As we see in Florida and other places around the country, many parents and educators express concern about the amount of time spent on testing in our public schools.
This issue is important and ostensibly widespread, even though the details are specific to local school district policies. We need to examine this issue carefully in order do everything in our power to protect invaluable instructional time, encourage deeper learning and keep an eye on student stress levels.
There are two important things we often overlook when we talk about testing. The first is the critical need for reliable measures that allow us to understand how we are meeting the needs of all students—from English language learners to high achievers to children from low-income families. That insight should inform how we support individual students, classrooms, schools, districts and beyond as we work to realize an equitable educational system.

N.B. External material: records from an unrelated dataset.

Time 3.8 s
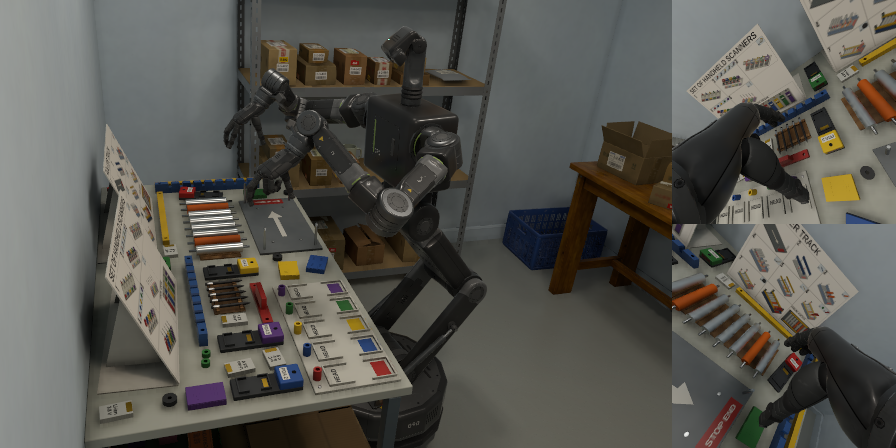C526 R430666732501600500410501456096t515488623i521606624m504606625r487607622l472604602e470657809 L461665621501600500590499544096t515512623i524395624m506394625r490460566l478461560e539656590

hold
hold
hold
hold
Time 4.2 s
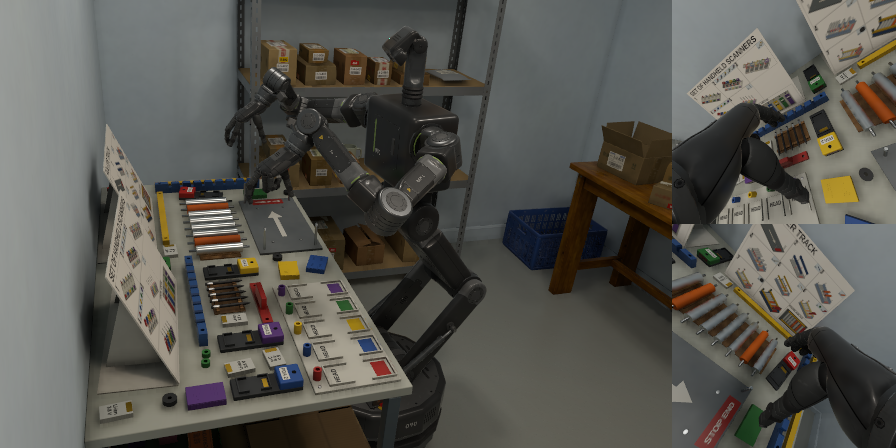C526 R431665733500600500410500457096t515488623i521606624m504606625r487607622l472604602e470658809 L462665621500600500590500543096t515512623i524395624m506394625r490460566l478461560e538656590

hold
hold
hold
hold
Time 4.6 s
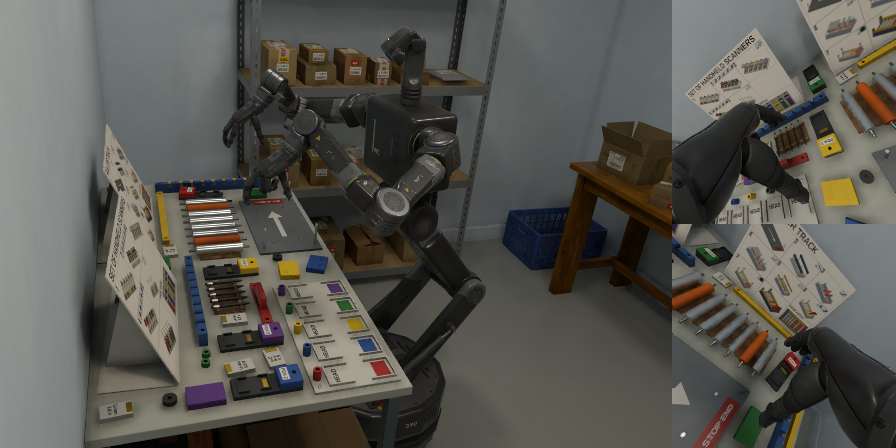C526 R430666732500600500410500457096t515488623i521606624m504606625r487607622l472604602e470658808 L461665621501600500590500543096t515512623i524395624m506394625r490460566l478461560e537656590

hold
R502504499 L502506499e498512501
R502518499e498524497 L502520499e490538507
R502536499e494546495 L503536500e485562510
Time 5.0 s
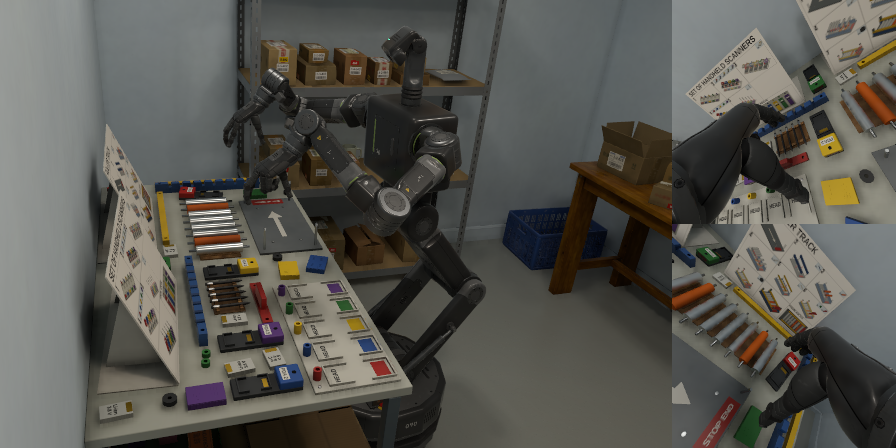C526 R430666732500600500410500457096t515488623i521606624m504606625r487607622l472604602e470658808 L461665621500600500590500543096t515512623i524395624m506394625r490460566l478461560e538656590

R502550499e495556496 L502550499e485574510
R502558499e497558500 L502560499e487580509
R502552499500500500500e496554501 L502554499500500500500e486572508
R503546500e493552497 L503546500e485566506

Secondly, in the midst of these efforts to examine testing, we must recognize and call attention to the fact that not all tests are created equal. Any teacher can tell you that a classroom quiz or quarterly benchmark test serves a much different purpose than a state-mandated end of year exam. Many tests, when used effectively by teachers with the training to implement them and use the resulting data are an integral part of the learning process.

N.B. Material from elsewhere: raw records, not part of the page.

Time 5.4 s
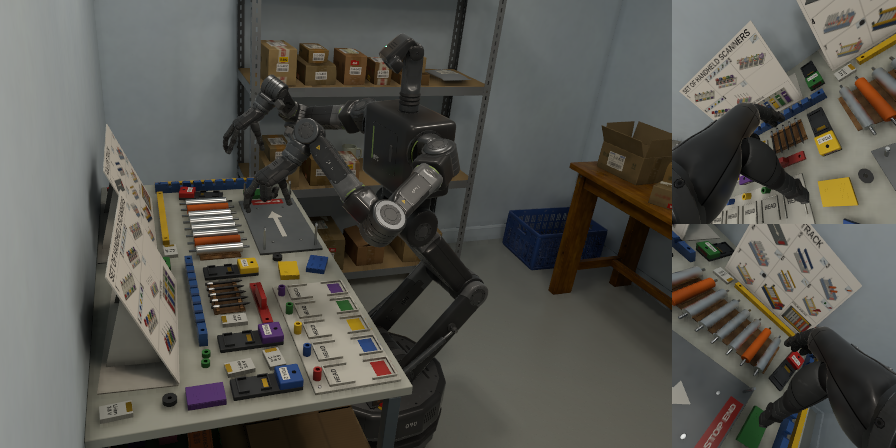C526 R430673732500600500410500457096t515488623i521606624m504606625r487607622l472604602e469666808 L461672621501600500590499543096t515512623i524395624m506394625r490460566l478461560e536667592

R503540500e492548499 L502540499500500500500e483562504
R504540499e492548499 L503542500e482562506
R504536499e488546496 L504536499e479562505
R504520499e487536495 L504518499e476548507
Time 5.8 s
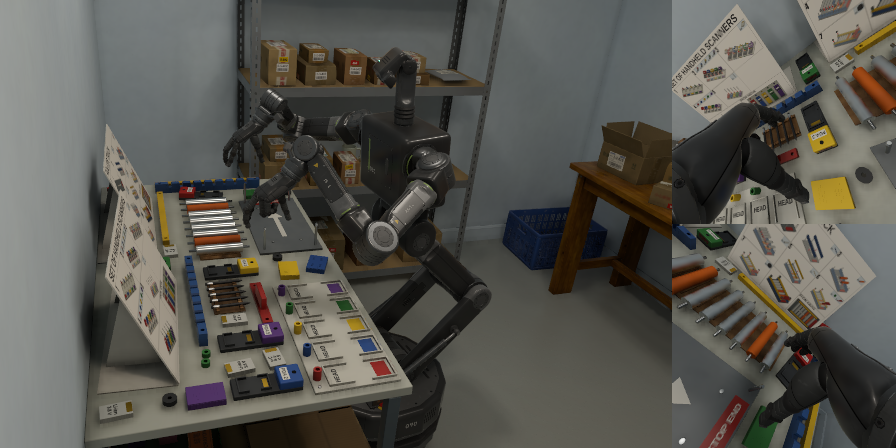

Too often, we lump all tests into the “testing” bucket – ignoring the fact that assessments are not a monolith. Tests are multidimensional and multipurpose. Tests should work for, and not against, student learning. Conflation about the different types and uses of assessment increases the likelihood that we’ll lose information critical to effective instruction without a more thoughtful examination of the resources at hand.

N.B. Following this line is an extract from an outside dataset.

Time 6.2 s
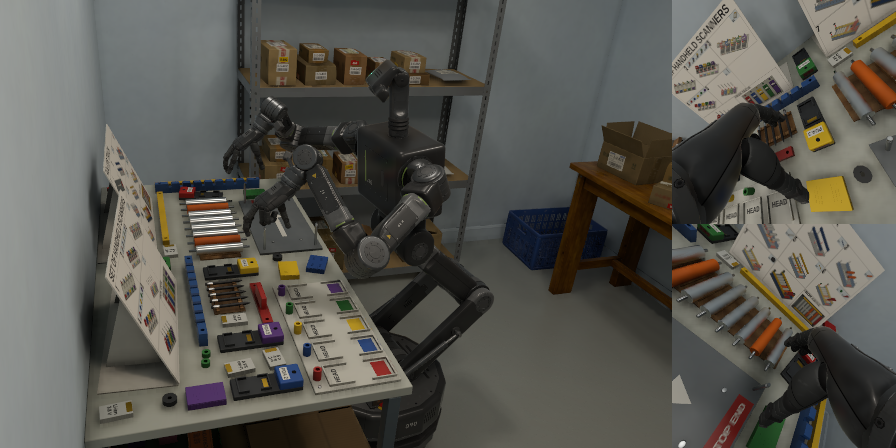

“Testing in all its permutations, subtle and otherwise, convinces the brain that the knowledge is useful, and important,” writes Benedict Carey, author of “How We Learn: The Surprising Truth About When, Where, and Why It Happens.” Carey is also a science reporter for The New York Times, and in this article, he explores how testing itself can reinforce and build knowledge, suggesting that assessing in multiple ways over the course of the school year can set the stage for deeper learning.
By looking comprehensively at a school district or state’s system of assessments, as conversations like those in Florida have encouraged all of us to do, we can move towards a greater balance between essential accountability measures and a balanced set of resources and tests to help teachers more effectively work to advance every student’s learning.